Scheme To Wreck U.S. National Security

by Jeffrey Steinberg

On Oct. 9, 2004, two leading American figures in the International Synarchy, George Shultz and Felix Rohatyn, teamed up in an assault upon the national sovereignty and national security of the United States. Under the auspices of George P. Shultz's Princeton Project on National Security, the Rohatyn Center for International Affairs at Middlebury College, and the Woodrow Wilson School of Public and International Affairs at Princeton University, jointly sponsored a conference promoting "The Privatization of National Security," at the Middlebury College campus in Vermont. The conference brought together a dozen or so academics, former government officials, and retired military officers to chart out the vast expansion of the privatization of military functions, through PMCs—private military companies.

According to the Rohatyn Center's annual report of 2004-05, Shultz is the co-chairman of the Princeton Project, which is funded by the Ford Foundation, and "aims to move beyond the ... standard ways of thinking about national security." Translated into plain English, Shultz and Rohatyn are leading the drive to eliminate the sovereign nation-state, by outsourcing to private multinational corporations, virtually all national security and military functions, including all non-combat and some core combat functions of the military itself.

In line with the Shultz-Rohatyn scheme—and under the umbrella of "privatization"—the so-called Global War on Terrorism (GWOT of Secretary of Defense Donald Rumsfeld, former Deputy Secretary of Defense Paul Wolfowitz (now president of the World Bank), and Undersecretary of Defense for Intelligence Stephen Cambone, has already transformed segments of the U.S. military into a carbon-copy of Hitler's Allgemeine SS [see article], deploying quasi-private bands of commandos around the globe with a license to kill, and engaging in a massive spying campaign against American citizens, far beyond anything Richard Nixon envisioned in his most paranoid moments.

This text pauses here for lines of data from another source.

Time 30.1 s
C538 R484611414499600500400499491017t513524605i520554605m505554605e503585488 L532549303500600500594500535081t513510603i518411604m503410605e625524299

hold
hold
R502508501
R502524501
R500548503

According to one well-placed U.S. military source, Rumsfeld has recently radically altered the personnel regulations of the Special Operations Command, allowing Green Berets, Navy Seals, Delta Force commandos, and other "spec ops" troops, to "temporarily" retire from the military service, go to work for private contractors, and later return to active duty—with no loss of rank or service time. If this report is true, Rumsfeld has smashed the wall of separation between active-duty special forces soldiers on the one side, and mercenaries and terrorists on the other.

Neo-Feudalism

The general theme of the Rohatyn-hosted conference was summed up by Peter Feaver, the director of the Triangle Institute for Security Studies at Duke University, who gushed, "In fact, what we're seeing is a return to neo-feudalism. If you think about how the East India Company played a role in the rise of the British Empire, there are similar parallels to the rise of the American quasi-empire" (see article).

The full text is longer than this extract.